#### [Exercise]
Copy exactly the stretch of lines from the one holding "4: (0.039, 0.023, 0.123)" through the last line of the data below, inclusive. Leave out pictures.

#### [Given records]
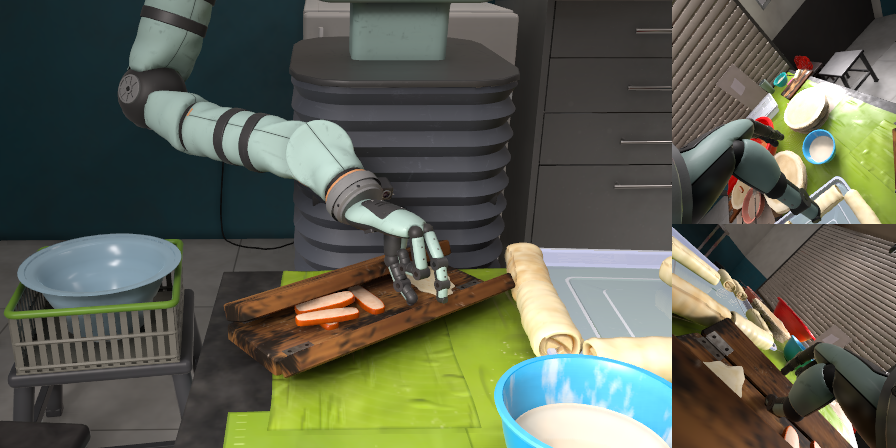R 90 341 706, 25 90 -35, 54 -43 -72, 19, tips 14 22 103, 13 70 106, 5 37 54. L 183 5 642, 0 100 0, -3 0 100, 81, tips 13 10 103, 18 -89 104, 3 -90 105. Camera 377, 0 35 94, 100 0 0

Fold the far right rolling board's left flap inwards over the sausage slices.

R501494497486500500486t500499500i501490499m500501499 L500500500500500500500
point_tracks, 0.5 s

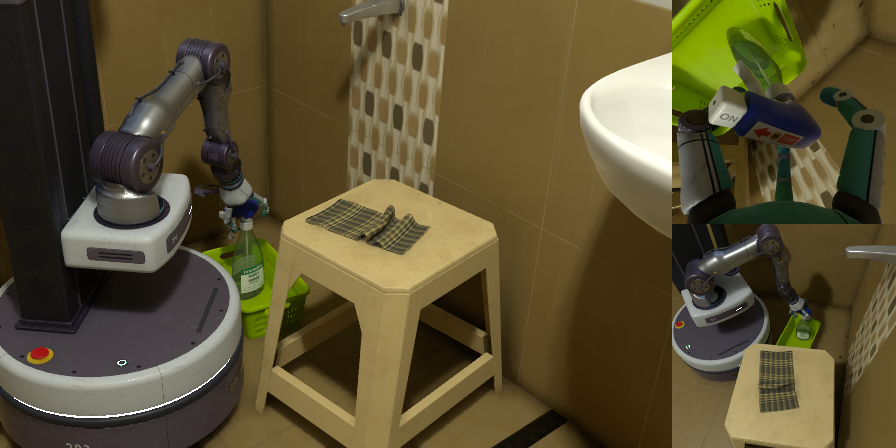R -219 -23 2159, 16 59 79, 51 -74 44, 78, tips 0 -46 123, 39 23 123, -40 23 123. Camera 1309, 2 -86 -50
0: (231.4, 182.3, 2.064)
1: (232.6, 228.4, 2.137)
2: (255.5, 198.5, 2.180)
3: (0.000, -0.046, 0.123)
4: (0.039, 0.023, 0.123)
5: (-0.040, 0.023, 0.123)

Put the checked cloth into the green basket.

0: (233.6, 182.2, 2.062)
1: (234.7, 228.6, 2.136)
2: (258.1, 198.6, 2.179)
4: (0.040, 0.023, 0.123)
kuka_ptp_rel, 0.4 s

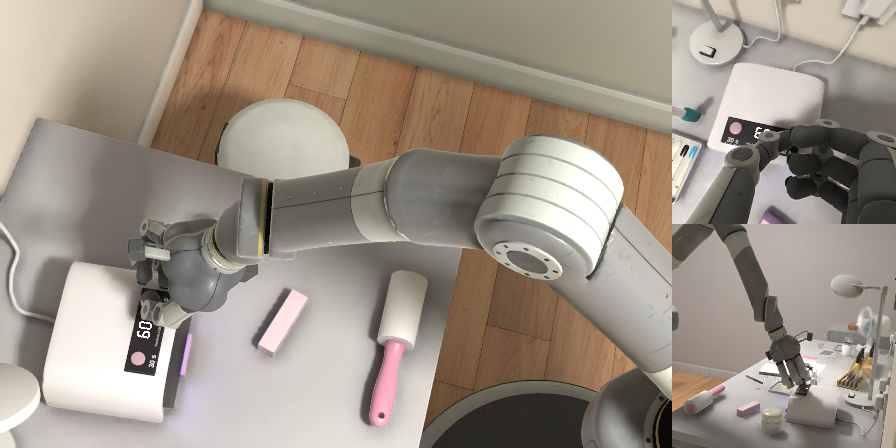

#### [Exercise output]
4: (0.039, 0.023, 0.123)
5: (-0.040, 0.023, 0.123)

Put the checked cloth into the green basket.

0: (233.6, 182.2, 2.062)
1: (234.7, 228.6, 2.136)
2: (258.1, 198.6, 2.179)
4: (0.040, 0.023, 0.123)
kuka_ptp_rel, 0.4 s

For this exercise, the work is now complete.